Para el 14 de marzo, López-Gatell seguía negando la necesidad de suspender clases y se echó una de las declaraciones por las que será recordado: “Si yo, en lugar de cerrar la escuela en ese momento me espero a que la escuela tenga, por ejemplo, 10 niños infectados, puedo cerrar la escuela y esa medida aplicada a 10 contra 999 es más efectiva que si la cierro cuando solo es uno contra 999. Todo un galimatías disfrazado de sapiencia estadística.

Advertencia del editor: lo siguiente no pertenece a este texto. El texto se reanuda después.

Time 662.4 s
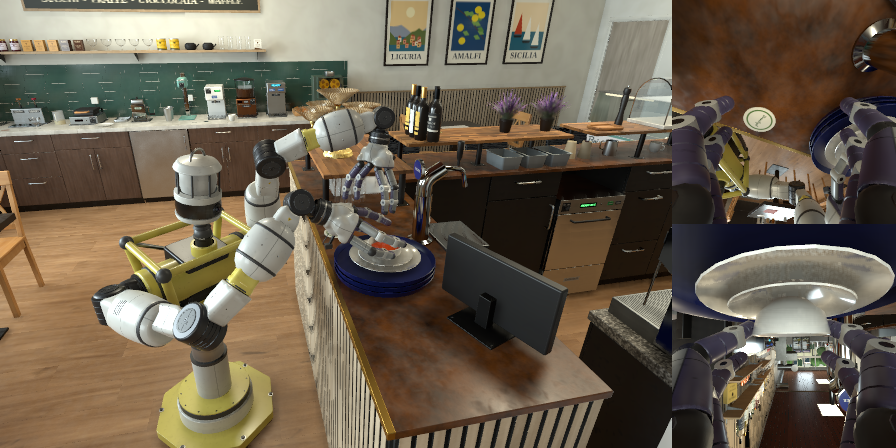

Era claro entonces que el Gobierno de México se sumaba a los países que optaban por la llamada inmunidad de rebaño, como Reino Unido, que reculó cuando su Primer Ministro acabó en terapia intensiva por la infección, y Suecia, uno de los países europeos con peores resultados en el manejo de la crisis.

Las lindezas de López Gatell incluyen su negativa al uso de mascarillas, a pesar de la abrumadora evidencia mundial a favor de su uso, o aquella, del 25 de abril, cuando afirmó que sin síntomas no había contagio, cosa que ya para entonces era bien sabido que era falsa. El 30 de abril afirmaba, orondo en su superioridad científica, que para junio estaríamos ya casi de salida, para reconfortar a una niña triste porque no podría celebrar su cumpleaños.

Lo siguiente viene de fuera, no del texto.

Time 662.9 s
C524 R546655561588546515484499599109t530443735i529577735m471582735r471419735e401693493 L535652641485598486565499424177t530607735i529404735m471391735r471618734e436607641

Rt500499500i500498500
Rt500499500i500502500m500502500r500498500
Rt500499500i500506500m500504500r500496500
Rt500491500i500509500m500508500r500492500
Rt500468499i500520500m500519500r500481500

Según López Gatell, desde enero estábamos preparados para que el virus nos hiciera lo que el viento a Juárez. También nos espetó que el Presidente no era una fuente de contagio por su fuerza moral. El 4 de mayo se ponía alarmista y decía que las muertes podrían llegar a 8 mil, aunque el realismo al que nos tiene acostumbrados lo hizo corregir el 27 de mayo, cuando nos anunció que esperaban 15 mil. El 30 de mayo, severo, decía que las actitudes libertinas de los gobiernos locales nos podrían llevar a ¡30 mil fallecimientos!

Claro que el Presidente de la República desde el 11 de mayo anunciaba que ya se había logrado superar sin prohibiciones y el 12 de mayo ya andaba colgándole medallita de oro al pueblo por su responsabilidad y disciplina. Eso, un día después de que los mexicanos habían salido a festejar masivamente a sus mamacitas, porque lo grave había pasado, pues según López-Gatell había dicho un par de semanas antes que la peor etapa sería del 2 al 8 de mayo. Las consecuencias de aquel optimismo están registradas en las propias estadísticas oficiales.

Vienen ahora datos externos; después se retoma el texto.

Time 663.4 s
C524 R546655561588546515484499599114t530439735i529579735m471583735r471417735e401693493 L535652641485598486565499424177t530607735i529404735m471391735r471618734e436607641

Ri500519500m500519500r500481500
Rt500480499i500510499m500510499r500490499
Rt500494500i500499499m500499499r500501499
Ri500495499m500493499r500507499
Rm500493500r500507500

Este es solo un puñado de las perlas declarativas provenientes del Presidente y del Subsecretario, quien vivió una inusitada fama mediática por su supuesta claridad para comunicar las cifras de la epidemia, para caer más tarde en el absoluto descrédito. Estoy seguro de que López-Gatell no es un charlatán y que tiene una buena formación científica, lo que hace evidente la manera abyecta en la que ha asumido su labor, para justificar y reforzar la supersticiosa percepción de su jefe sobre la crisis sanitaria. La selección la tomé de un hilo de Twitter publicado por @omegar.

El hecho es que la tragedia no para y el Gobierno ha tenido un desempeño lamentable. No ha informado bien y la negativa del Presidente a asumir la gravedad de la crisis no solo ha dado un mal ejemplo, traducido en el descreimiento de buena parte de la población del enorme riesgo que corre, sino que ha conducido a políticas públicas desastrosas, como la reapertura anticipada, obligada por su decisión de no tomar decisiones de política que redujeran el impacto económico del confinamiento. Su cerrazón a la posibilidad de echar a andar programas de salvamento de pequeñas y medianas empresas y, sobre todo, su terca oposición a la instauración de un ingreso vital de emergencia, ambas resultado de su proverbial tacañería con el uso de los recursos públicos, para no frenar sus obsesivos megaproyectos, ya está costando muchas vidas y condenará al país a un alto desempleo de largo plazo, por los miles de negocios que no volverán a abrir. En su momento tendrá que rendir cuentas por sus decisiones.